History[edit | edit source]

Version Date Notes
1.0.0 August 2019 First public release

Introduction[edit | edit source]

In these days, we are witnessing the cloud war. Almost every week, the top three cloud providers⁠—Amazon, Microsoft, and Google⁠—add new services and new functionalities.

Technically speaking, it is hard to determine which platform is the best. Although basic services are similar, each platform has different peculiarities that make it more or less suitable for a specific application.

With regard to IoT applications, all major cloud platforms provide advanced services. Of course, (Industrial) IoT is a typical scenario in which DAVE Embedded Systems' products are used.

In principle, DAVE Embedded Systems' products are designed to be cloud-agnostic in order to let the users the freedom to choose the cloud platform they think best fits their needs.

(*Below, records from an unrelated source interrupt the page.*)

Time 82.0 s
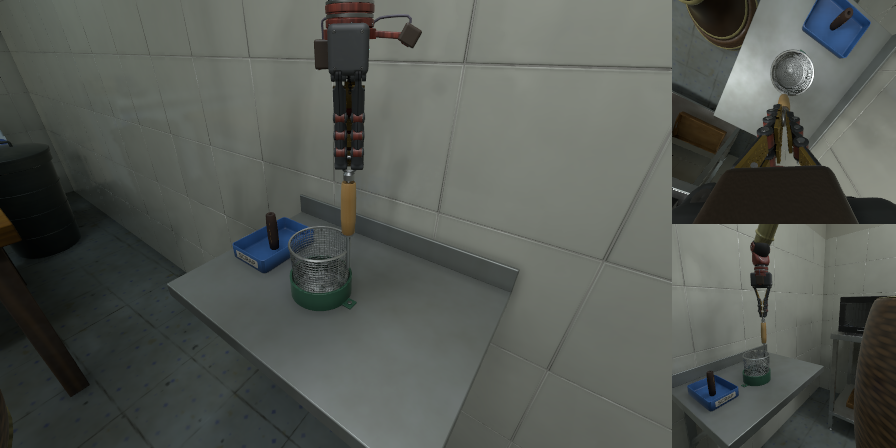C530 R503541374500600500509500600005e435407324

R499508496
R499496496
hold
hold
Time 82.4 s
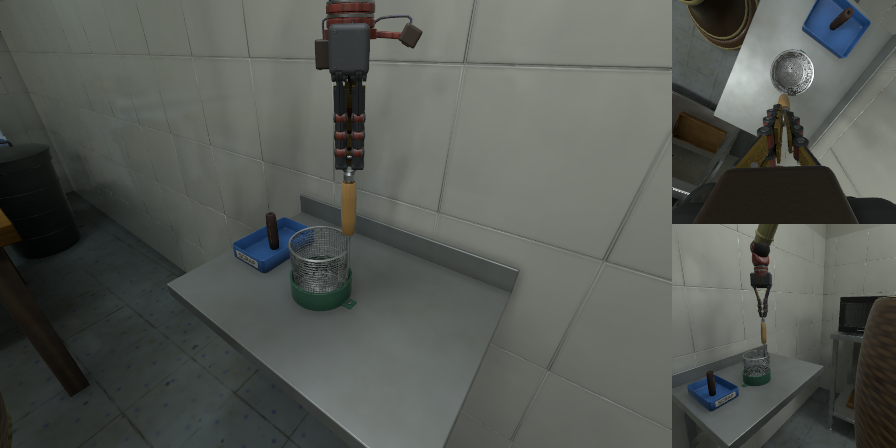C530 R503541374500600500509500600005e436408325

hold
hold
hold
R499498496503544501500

This Technical Note, for instance, shows how to interface the SBCSPG Industrial IoT gateway to Amazon Web Services (AWS) by using Greengrass service. Specifically, this document shows how to configure and run the AWS Greengrass Core software (GGC) on the SBCSPG. According to AWS website, AWS IoT Greengrass is


software that lets you run local compute, messaging, data caching, sync, and ML inference capabilities on connected devices in a secure way. With AWS IoT Greengrass, connected devices can run AWS Lambda functions, execute predictions based on machine learning models, keep device data in sync, and communicate with other devices securely – even when not connected to the Internet.

AWS IoT Greengrass seamlessly extends AWS to devices so they can act locally on the data they generate, while still using the cloud for management, analytics, and durable storage. With AWS IoT Greengrass, you can use familiar languages and programming models to create your device software in the cloud, and then deploy it to your devices. AWS IoT Greengrass can be programmed to filter device data and only transmit necessary information back to the cloud.

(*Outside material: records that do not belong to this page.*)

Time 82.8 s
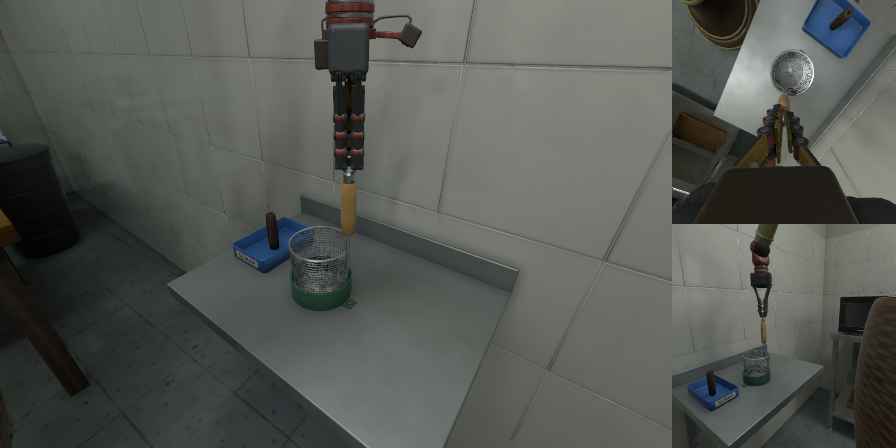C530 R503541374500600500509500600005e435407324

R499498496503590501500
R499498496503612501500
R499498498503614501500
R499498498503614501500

In other words, Greengrass allows you to implement edge computing functionalities easily and quickly by deploying them on the edge device through the AWS platform. The following is a short clip that illustrates well the concept of Greengrass.


Getting Started with AWS Greengrass


It is worth remembering that edge computing means a distributed computing paradigm which brings computation and data storage closer to the location where it is needed, to improve response times and save bandwidth, according to Wikipedia.


Cloud and Edge computing in a typical IIoT scenario (image source: [1])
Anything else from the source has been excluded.